GIST 황의석 교수님 [EC7204-01] Detection and Estimation 강의 정리 내용입니다.

Lec 7: The Bayesian Philosophy

Bayesian 접근법은 매개변수를 확률 변수로 간주하며, 사전 분포(Prior)를 사용
최소 분산 조건이 모든 $\theta$ 값에 대해 동일하지 않기 때문에 평균적으로 최적인 추정기가 필요
MMSE 추정기: Posterior PDF의 평균, 최적추정기, 추정값 $\hat{\theta}$를 계산하는 방법

\[\hat{\theta}_{MMSE} = E[\theta|\mathbf{x}]\]

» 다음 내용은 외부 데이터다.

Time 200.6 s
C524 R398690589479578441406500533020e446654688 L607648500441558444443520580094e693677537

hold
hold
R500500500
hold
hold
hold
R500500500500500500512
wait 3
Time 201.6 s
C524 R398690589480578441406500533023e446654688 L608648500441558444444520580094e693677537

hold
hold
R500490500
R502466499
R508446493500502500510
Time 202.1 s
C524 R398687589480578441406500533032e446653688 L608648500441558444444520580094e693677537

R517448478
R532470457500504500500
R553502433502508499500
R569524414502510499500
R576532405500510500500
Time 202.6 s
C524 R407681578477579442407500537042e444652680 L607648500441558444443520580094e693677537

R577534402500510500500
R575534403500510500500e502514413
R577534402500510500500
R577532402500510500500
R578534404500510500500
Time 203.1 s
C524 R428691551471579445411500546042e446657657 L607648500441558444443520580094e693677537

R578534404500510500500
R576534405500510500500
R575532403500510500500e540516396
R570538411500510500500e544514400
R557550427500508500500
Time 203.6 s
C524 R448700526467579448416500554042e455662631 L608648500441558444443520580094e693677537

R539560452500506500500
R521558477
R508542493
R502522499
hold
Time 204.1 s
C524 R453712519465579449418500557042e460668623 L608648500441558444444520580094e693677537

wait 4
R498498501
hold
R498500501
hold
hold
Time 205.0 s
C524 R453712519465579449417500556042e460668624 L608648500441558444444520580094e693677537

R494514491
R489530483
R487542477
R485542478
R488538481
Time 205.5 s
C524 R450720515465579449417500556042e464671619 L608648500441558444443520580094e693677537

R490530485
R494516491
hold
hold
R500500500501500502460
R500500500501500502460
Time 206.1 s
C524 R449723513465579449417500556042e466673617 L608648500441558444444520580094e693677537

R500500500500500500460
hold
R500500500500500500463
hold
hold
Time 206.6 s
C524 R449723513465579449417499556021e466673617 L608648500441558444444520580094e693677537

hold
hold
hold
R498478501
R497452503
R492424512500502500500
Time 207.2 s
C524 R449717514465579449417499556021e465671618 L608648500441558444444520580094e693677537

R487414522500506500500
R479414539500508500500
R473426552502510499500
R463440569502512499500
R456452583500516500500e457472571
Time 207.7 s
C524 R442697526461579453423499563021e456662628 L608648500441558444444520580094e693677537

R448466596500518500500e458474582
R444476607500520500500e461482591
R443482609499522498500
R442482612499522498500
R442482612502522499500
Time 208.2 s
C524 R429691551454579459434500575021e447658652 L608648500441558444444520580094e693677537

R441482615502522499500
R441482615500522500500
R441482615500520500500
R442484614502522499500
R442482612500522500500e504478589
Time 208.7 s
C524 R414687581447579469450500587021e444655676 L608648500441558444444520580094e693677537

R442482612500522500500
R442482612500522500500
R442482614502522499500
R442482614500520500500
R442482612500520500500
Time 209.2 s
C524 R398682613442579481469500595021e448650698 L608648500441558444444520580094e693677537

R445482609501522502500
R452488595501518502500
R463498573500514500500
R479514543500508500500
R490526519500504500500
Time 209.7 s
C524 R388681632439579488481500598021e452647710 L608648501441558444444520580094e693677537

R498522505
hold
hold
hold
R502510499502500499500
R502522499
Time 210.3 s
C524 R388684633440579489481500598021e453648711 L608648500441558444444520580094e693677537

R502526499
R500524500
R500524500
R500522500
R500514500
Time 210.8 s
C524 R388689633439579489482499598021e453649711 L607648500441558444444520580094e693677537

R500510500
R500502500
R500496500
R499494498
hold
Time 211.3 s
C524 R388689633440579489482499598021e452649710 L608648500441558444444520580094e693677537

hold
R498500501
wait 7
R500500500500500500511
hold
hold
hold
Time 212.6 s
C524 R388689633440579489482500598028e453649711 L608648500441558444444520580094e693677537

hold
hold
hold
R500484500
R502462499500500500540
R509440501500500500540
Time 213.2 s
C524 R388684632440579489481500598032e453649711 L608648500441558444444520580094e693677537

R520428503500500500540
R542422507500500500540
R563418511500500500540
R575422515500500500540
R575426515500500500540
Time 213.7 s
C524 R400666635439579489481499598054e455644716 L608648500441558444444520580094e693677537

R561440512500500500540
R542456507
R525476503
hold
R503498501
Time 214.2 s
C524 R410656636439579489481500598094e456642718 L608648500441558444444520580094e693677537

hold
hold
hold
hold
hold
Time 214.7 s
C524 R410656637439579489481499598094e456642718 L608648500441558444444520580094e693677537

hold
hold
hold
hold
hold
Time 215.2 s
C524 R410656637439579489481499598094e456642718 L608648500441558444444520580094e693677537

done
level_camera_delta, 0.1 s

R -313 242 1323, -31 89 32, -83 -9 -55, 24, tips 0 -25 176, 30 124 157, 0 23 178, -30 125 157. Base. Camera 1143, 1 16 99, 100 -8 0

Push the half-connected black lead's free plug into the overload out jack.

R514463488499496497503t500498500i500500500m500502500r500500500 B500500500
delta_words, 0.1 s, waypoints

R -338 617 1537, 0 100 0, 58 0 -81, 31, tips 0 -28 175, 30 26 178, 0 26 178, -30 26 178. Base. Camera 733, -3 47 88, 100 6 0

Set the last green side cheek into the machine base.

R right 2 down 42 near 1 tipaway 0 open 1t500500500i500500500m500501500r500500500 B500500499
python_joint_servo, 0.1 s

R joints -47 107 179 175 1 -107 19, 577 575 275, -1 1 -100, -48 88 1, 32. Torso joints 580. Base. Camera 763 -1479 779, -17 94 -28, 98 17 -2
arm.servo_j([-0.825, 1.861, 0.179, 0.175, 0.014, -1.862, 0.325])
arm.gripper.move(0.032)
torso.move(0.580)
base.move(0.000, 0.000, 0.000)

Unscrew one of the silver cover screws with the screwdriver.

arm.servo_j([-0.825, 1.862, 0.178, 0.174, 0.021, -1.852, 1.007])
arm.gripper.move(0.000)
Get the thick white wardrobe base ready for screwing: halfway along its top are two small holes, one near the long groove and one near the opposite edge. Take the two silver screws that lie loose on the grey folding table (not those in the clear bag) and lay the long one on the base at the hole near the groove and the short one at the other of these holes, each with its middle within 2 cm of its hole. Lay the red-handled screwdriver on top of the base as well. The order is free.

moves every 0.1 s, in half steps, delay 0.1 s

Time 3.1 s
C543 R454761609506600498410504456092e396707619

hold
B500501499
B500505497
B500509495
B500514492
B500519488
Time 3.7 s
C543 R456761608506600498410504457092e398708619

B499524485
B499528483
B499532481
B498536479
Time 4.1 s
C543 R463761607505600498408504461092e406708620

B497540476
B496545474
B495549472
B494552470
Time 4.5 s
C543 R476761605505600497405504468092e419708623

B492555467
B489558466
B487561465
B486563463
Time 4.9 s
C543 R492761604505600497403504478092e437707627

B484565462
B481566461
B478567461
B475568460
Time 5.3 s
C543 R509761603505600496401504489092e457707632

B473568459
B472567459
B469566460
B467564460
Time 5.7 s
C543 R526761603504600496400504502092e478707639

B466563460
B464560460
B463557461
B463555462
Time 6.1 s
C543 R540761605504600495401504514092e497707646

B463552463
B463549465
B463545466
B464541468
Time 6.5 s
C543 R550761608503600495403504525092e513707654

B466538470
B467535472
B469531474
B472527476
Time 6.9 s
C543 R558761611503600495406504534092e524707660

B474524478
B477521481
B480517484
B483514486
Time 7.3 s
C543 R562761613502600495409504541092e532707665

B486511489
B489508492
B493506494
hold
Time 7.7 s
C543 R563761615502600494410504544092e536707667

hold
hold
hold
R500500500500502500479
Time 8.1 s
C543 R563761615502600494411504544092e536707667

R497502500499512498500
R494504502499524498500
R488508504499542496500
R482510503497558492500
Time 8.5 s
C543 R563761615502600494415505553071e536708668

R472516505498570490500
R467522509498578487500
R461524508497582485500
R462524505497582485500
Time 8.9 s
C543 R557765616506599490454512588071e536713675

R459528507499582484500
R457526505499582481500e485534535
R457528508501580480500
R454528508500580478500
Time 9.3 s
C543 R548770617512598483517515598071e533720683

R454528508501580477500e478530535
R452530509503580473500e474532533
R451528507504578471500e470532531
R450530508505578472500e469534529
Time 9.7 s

Bayesian MSE (Bmse): MMSE 추정기(혹은 다른 추정기 i.e. MAP)를 사용했을 때 달성되는 최소 MSE

\[Bmse(\hat{\theta}) = E[(\theta-\hat{\theta})^2] = E[(\theta - E[\theta|\mathbf{x}])^2]\]

사후 평균 계산:

\[p(\theta|\mathbf{x}) = \frac{p(\mathbf{x}|\theta)p(\theta)}{p(\mathbf{x})} = \frac{p(\mathbf{x}|\theta)p(\theta )}{\int p(\mathbf{x}|\theta)p(\theta)d\theta}\]

문제 풀이

MMSE 찾는 문제 (Find the Bayes estimate of $\mu$, Find MMSE estimator of $\theta$…)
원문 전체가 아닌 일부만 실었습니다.